The sterling rally paused last week on soft economic news out of the UK, namely the sharp decline in December retail sales, and a generally risk averse trading environment. However, the big upwards surprise in December inflation all but guarantees a Bank of England hike at its February meeting. UK headline inflation rose to 5.4% last month (above the 5.1% consensus), and its highest level since March 1992. We look to the January PMIs on Monday to confirm that the impact of omicron in the UK economy is noticeable but manageable, as all three subidinces stay in expansionary territory. We think that the relief in lockdown measures announced earlier-than-expected last week may provide enough impetus for a positive surprise here and start the pound on a solid footing for the week.
We are witnessing the development of a significant split in the outlook of the ECB governing council. By all accounts, it is growing less comfortable with its optimistic assumptions regarding a prompt return to 2% inflation, and there are disagreements over the wind up of the QE programme, as evident in the latest set of accounts from the bank’s December meeting. On the other hand, President Lagarde seems to still cling to a dovish view of inflation and its prospects. We think that the European Central Bank’s inflation forecasts are implausibly optimistic at this stage. We expect the split in the Council to grow wider and eventually lead to an ECB interest rate hike before year end, which we think should provide a tailwind for the euro.

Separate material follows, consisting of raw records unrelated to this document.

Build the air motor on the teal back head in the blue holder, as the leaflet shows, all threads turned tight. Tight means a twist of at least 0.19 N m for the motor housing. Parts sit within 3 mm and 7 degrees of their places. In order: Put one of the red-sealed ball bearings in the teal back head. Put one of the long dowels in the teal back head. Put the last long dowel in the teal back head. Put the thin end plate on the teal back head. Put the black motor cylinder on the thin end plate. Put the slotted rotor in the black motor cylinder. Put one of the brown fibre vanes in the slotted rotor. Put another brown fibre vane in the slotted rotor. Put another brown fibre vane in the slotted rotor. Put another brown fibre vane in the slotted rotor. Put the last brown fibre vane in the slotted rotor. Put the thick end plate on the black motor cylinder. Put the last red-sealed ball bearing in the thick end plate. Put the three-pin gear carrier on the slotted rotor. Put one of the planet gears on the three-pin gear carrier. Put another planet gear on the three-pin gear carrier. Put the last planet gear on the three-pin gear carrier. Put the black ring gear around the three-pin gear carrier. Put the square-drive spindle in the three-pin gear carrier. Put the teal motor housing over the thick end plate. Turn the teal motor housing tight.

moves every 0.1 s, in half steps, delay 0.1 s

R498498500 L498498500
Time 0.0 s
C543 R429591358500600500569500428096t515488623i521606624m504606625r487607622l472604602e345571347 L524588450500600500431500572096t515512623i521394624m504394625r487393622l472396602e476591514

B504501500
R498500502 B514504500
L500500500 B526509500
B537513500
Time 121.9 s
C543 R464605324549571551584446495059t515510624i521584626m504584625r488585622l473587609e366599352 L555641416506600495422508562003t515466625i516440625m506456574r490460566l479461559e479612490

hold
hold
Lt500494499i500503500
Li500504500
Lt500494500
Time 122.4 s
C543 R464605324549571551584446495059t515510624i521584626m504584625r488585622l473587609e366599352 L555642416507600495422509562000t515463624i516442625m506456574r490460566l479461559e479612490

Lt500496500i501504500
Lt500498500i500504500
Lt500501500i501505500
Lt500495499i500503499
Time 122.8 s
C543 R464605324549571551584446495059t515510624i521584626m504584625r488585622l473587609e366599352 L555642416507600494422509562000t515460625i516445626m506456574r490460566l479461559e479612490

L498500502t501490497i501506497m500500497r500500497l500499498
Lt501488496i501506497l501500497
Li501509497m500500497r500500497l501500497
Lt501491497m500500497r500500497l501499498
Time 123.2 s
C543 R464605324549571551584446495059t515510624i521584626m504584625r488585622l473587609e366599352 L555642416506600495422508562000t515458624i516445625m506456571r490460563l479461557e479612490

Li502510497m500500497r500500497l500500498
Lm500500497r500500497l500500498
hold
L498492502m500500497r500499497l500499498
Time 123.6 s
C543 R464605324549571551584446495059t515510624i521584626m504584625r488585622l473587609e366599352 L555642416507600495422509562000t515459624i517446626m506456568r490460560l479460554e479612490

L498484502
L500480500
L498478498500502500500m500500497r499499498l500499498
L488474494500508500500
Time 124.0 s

The march upward of market expectations of Fed hikes continued last week, even amid risk aversion and lower yields in the US Treasury curve. Aside from the volatility in markets, there was little news of note out of the US last week. The Federal Reserve’s January meeting on Wednesday is a critical event for currency markets. In addition to a clear signal that a March hike is coming, we think there is a good chance that an announcement will be made to wind up QE even sooner than scheduled currently. The actual impact of such an early end would be small, but the psychological effect of such a hawkish signal would be unpredictable. Therefore, we think that it’s more likely than not that the programme will be allowed to expire as scheduled, though we expect to see very hawkish communications from the Fed at the meeting.